Перелистывая их, Правитель дважды пристально поглядел на Вице-губернатора, сидевшего за одним из гроссбухов и, казалось, с головой ушедшего в чтение. Затем он повторил:

— Что поделаешь. Да, это моя подпись.

— И теперь они говорят, — продолжал Канцлер елейным тоном, более уместным для ловкого шпиона, чем для высшего государственного чиновника, — что смена правительства, я хочу сказать — отмена поста Вице-губернатора, — продолжал он под удивленным взглядом Правителя, — точнее, роспуск канцелярии Вице-губернатора и придание нынешнему ее главе статуса Вице-Правителя при вакантном посте Правителя — позволит устранить все эти противоречия. Я имел в виду — кажущиеся противоречия, — добавил он, уткнувшись в бумагу, которую держал в руке.

— Мой муж, — послышался глубокий, грудной, но очень твердый голос, — занимает пост Вице-губернатора вот уже пятнадцать лет. Это долго! Это очень много! — По большей части Госпожа держалась в тени, но, когда она выпрямлялась и скрещивала руки на груди, она казалась еще более внушительной, чем обычно. А уж если она была вне себя от гнева, то напоминала взъерошенную копну сена. — Он сумеет проявить себя на посту Вице! — продолжала она, будучи слишком простоватой и неспособной осознать всю двусмысленность своих слов. — О, в Чужестрании уже много лет не было такого замечательного Вице, как он!

— Тогда что же ты предлагаешь, сестра? — мягко спросил Правитель.

Госпожа заметно смутилась; она побледнела и еще больше рассердилась.

— Такими делами не шутят! — проговорила она.

— Тогда мне придется посоветоваться с братом, — заметил Правитель. — Брат, слышишь?

— …и семь составляет сто девяносто четыре, что составляет восемнадцать пенсов, — отозвался Вице-губернатор. — Два кладем, шестнадцать в уме.

Канцлер восхищенно поднял руку и выгнул бровь.

— Боже, какой умница! — пробормотал он.

— Брат, пройдем на пару слов в мой кабинет, — более громким голосом произнес Правитель.

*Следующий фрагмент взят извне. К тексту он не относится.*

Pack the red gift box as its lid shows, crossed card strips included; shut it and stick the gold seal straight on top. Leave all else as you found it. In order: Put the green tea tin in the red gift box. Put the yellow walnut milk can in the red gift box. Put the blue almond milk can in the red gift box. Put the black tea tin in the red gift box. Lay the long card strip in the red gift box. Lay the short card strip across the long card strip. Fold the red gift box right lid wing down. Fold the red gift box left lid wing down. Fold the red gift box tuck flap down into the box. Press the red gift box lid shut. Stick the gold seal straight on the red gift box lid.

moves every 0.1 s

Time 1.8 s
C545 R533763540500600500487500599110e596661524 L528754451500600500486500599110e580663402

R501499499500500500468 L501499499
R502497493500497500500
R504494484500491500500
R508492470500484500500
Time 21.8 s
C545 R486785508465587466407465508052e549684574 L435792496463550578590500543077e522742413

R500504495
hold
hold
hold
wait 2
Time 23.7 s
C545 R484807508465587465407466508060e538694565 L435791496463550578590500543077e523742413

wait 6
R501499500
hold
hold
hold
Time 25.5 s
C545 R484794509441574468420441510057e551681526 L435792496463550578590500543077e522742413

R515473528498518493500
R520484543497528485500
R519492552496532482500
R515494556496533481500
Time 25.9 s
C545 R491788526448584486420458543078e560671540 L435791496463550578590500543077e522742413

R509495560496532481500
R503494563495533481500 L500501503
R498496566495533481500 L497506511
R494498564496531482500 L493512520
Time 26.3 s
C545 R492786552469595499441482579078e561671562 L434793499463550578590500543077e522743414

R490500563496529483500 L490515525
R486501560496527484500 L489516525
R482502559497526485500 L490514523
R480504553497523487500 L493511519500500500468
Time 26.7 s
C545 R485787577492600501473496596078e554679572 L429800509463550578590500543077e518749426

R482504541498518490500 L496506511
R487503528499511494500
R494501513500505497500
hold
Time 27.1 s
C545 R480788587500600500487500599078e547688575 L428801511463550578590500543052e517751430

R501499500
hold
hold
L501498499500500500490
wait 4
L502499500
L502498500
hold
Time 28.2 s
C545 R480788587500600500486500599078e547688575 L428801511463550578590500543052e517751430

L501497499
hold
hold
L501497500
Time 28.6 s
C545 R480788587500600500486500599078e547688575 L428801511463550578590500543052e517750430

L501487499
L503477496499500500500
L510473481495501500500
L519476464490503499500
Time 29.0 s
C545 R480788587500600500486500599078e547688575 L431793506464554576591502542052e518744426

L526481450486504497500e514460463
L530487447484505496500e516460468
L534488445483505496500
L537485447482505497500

Вице-губернатор послушно встал, и они вдвоем вышли из комнаты.

Госпожа повернулась к Профессору, который, открыв чайник, измерял карманным термометром температуру воды в нем.

— Профессор! — начала она столь громким тоном, что даже Уггуг, дремавший на стуле, тотчас проснулся и открыл глаза.

Профессор мигом спрятал термометр, всплеснул руками и изобразил на своем лице некое подобие улыбки.

— Надеюсь, вы занимались с моим сыном перед завтраком? — строго спросила Госпожа. — Полагаю, он поразил вас своими дарованиями?

— О да, Госпожа, конечно, — мгновенно отозвался Профессор, потирая ухо; ему, видно, вспомнилось нечто неприятное. — Его Великолепие прямо-таки поразил меня.

— Он просто очаровательный мальчик! — воскликнула Госпожа. — Он даже сморкается куда благозвучнее других мальчишек!

Если бы это было правдой, подумал Профессор, то сморкание других было бы чем-то поистине ужасным; но он был человек осторожный и предпочел промолчать.

— А какой он умница! — продолжала Госпожа. — Вы заметили: никто с таким удовольствием не выслушивал ваши лекции! Так вас никто еще не слушал; но это было обещано много лет назад, задолго до того как…

— Да, да, Госпожа, я помню! Может быть, в следующий вторник… или на следующей неделе…

— Это было бы замечательно, — кокетливо проронила Госпожа. — Вы, конечно, не станете возражать, если и Другой Профессор тоже будет читать ему лекции?